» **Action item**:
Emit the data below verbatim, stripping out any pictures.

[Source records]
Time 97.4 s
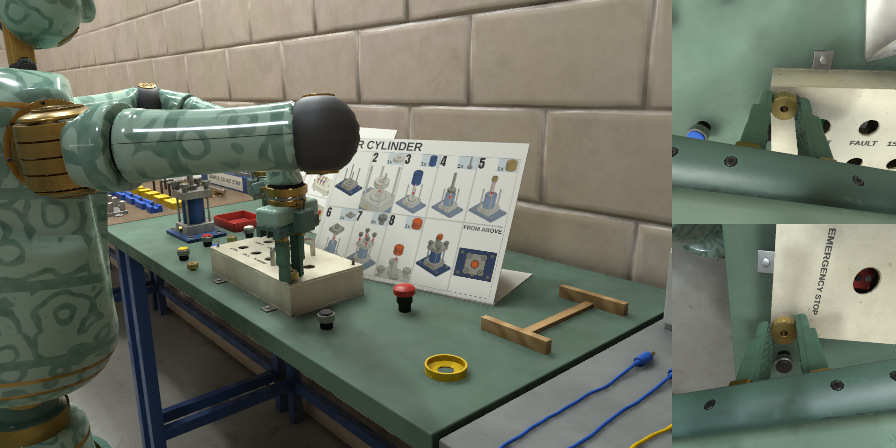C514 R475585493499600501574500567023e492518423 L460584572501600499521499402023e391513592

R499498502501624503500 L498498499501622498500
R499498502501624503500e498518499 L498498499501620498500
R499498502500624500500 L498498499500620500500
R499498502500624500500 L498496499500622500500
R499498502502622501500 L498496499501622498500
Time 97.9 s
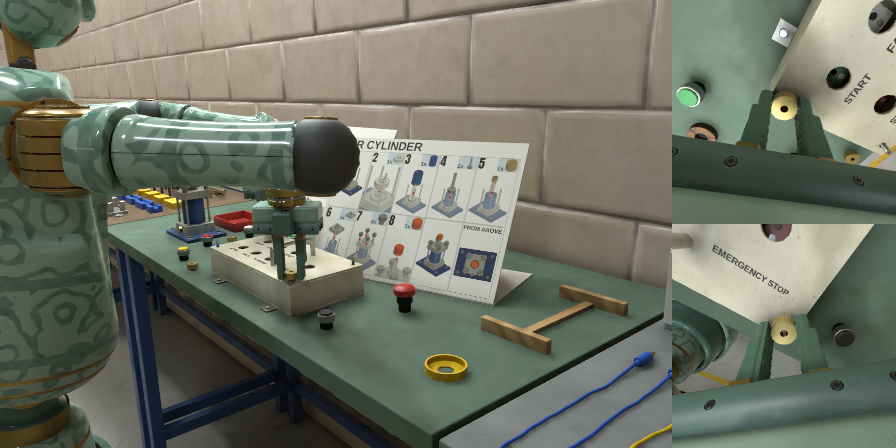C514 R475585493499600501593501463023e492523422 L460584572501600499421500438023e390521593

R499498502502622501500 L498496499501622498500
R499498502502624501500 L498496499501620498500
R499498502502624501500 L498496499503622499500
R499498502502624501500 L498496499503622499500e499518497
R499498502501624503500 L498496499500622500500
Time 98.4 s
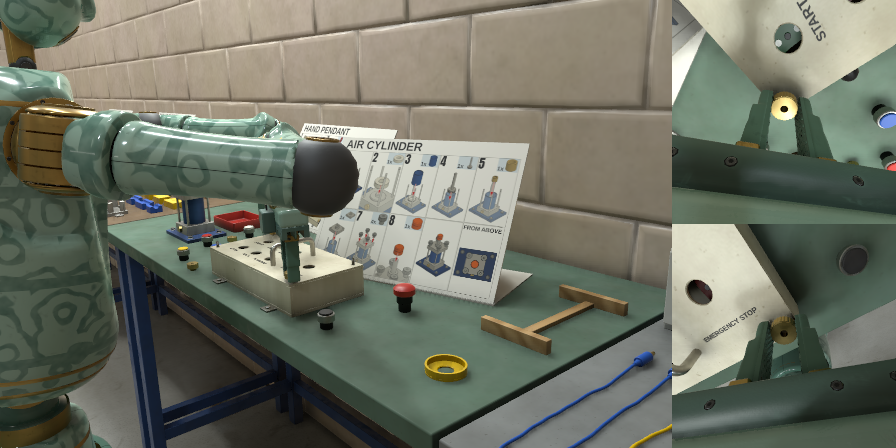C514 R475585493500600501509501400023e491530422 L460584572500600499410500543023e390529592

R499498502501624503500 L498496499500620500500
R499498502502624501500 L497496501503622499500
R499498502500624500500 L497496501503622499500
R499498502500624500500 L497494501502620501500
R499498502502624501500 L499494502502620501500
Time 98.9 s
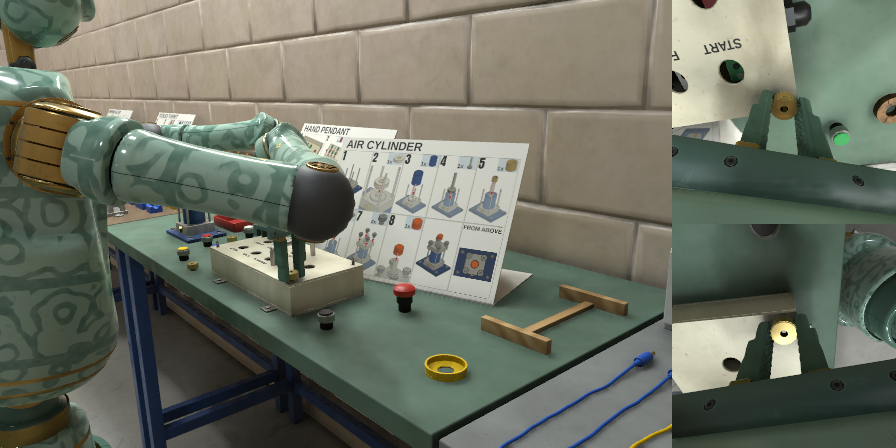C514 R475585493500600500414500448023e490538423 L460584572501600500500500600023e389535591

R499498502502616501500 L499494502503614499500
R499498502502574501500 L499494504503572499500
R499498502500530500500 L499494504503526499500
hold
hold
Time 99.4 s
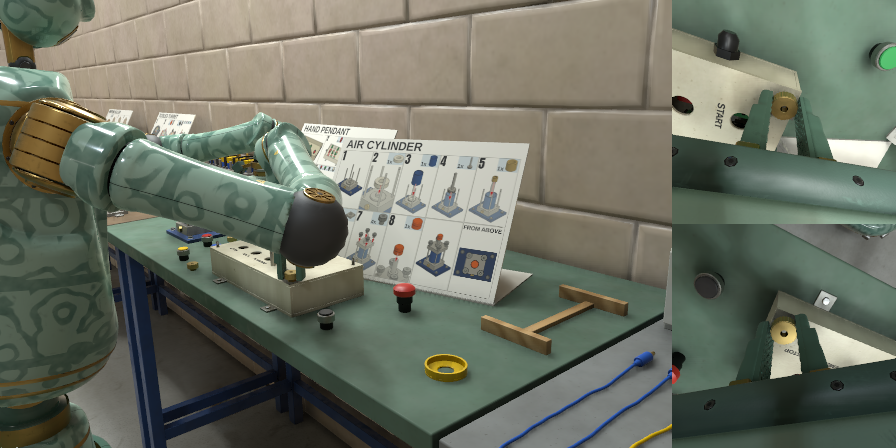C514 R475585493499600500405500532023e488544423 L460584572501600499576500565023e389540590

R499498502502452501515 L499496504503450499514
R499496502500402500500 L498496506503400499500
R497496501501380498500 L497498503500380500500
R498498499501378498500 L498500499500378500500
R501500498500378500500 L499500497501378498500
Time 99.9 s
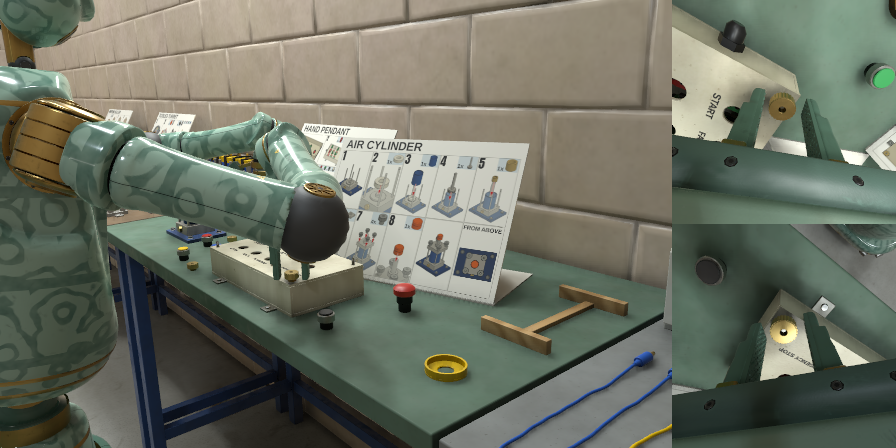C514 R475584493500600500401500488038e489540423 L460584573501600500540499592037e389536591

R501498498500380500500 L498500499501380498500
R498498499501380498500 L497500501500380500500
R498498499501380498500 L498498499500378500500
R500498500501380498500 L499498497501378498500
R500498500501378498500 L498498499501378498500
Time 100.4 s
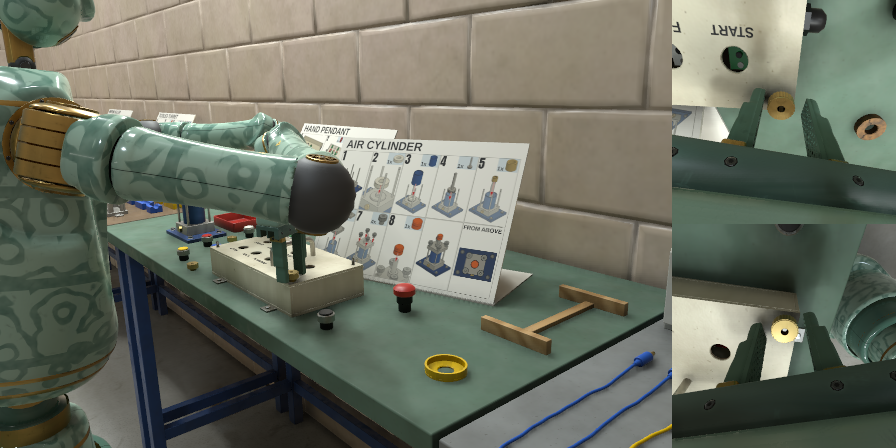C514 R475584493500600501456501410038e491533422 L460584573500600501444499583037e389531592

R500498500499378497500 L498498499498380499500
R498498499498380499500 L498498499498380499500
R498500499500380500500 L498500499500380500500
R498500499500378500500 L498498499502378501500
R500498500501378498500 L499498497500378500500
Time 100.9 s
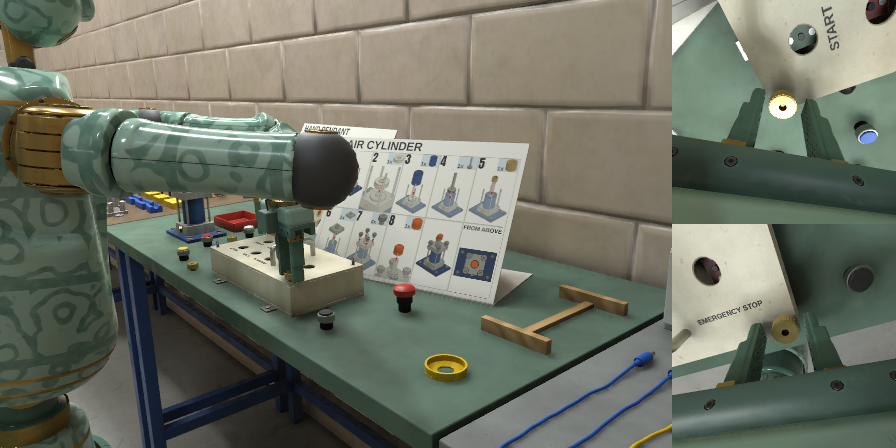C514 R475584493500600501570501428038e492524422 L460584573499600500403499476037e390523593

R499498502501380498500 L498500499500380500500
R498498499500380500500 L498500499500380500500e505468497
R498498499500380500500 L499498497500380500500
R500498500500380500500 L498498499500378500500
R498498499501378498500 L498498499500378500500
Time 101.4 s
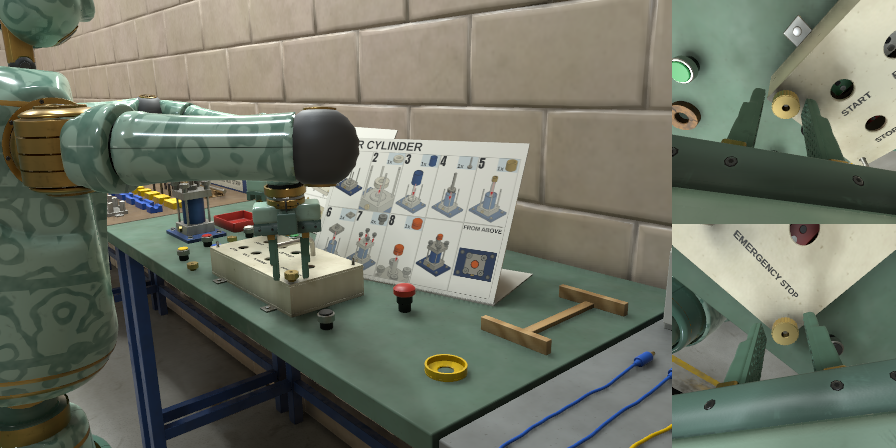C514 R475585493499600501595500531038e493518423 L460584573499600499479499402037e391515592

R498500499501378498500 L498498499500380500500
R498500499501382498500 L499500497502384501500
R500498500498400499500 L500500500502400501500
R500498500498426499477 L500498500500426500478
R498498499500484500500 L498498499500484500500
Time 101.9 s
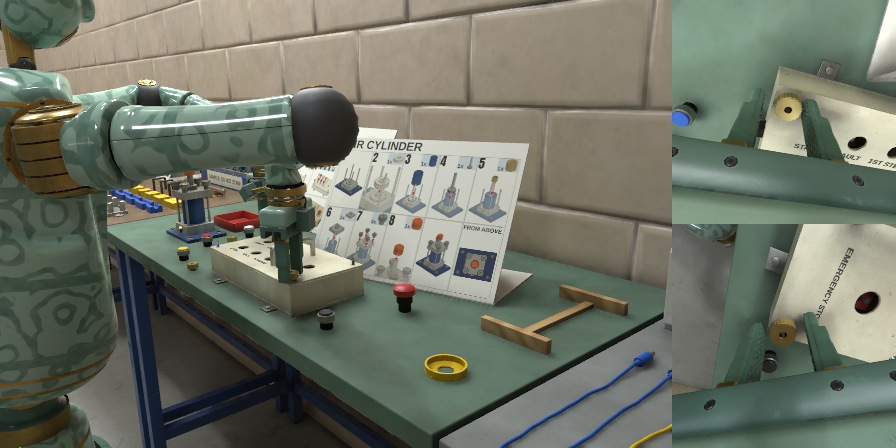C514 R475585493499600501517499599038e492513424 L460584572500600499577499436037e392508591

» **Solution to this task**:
Time 97.4 s
C514 R475585493499600501574500567023e492518423 L460584572501600499521499402023e391513592

R499498502501624503500 L498498499501622498500
R499498502501624503500e498518499 L498498499501620498500
R499498502500624500500 L498498499500620500500
R499498502500624500500 L498496499500622500500
R499498502502622501500 L498496499501622498500
Time 97.9 s
C514 R475585493499600501593501463023e492523422 L460584572501600499421500438023e390521593

R499498502502622501500 L498496499501622498500
R499498502502624501500 L498496499501620498500
R499498502502624501500 L498496499503622499500
R499498502502624501500 L498496499503622499500e499518497
R499498502501624503500 L498496499500622500500
Time 98.4 s
C514 R475585493500600501509501400023e491530422 L460584572500600499410500543023e390529592

R499498502501624503500 L498496499500620500500
R499498502502624501500 L497496501503622499500
R499498502500624500500 L497496501503622499500
R499498502500624500500 L497494501502620501500
R499498502502624501500 L499494502502620501500
Time 98.9 s
C514 R475585493500600500414500448023e490538423 L460584572501600500500500600023e389535591

R499498502502616501500 L499494502503614499500
R499498502502574501500 L499494504503572499500
R499498502500530500500 L499494504503526499500
hold
hold
Time 99.4 s
C514 R475585493499600500405500532023e488544423 L460584572501600499576500565023e389540590

R499498502502452501515 L499496504503450499514
R499496502500402500500 L498496506503400499500
R497496501501380498500 L497498503500380500500
R498498499501378498500 L498500499500378500500
R501500498500378500500 L499500497501378498500
Time 99.9 s
C514 R475584493500600500401500488038e489540423 L460584573501600500540499592037e389536591

R501498498500380500500 L498500499501380498500
R498498499501380498500 L497500501500380500500
R498498499501380498500 L498498499500378500500
R500498500501380498500 L499498497501378498500
R500498500501378498500 L498498499501378498500
Time 100.4 s
C514 R475584493500600501456501410038e491533422 L460584573500600501444499583037e389531592

R500498500499378497500 L498498499498380499500
R498498499498380499500 L498498499498380499500
R498500499500380500500 L498500499500380500500
R498500499500378500500 L498498499502378501500
R500498500501378498500 L499498497500378500500
Time 100.9 s
C514 R475584493500600501570501428038e492524422 L460584573499600500403499476037e390523593

R499498502501380498500 L498500499500380500500
R498498499500380500500 L498500499500380500500e505468497
R498498499500380500500 L499498497500380500500
R500498500500380500500 L498498499500378500500
R498498499501378498500 L498498499500378500500
Time 101.4 s
C514 R475585493499600501595500531038e493518423 L460584573499600499479499402037e391515592

R498500499501378498500 L498498499500380500500
R498500499501382498500 L499500497502384501500
R500498500498400499500 L500500500502400501500
R500498500498426499477 L500498500500426500478
R498498499500484500500 L498498499500484500500
Time 101.9 s
C514 R475585493499600501517499599038e492513424 L460584572500600499577499436037e392508591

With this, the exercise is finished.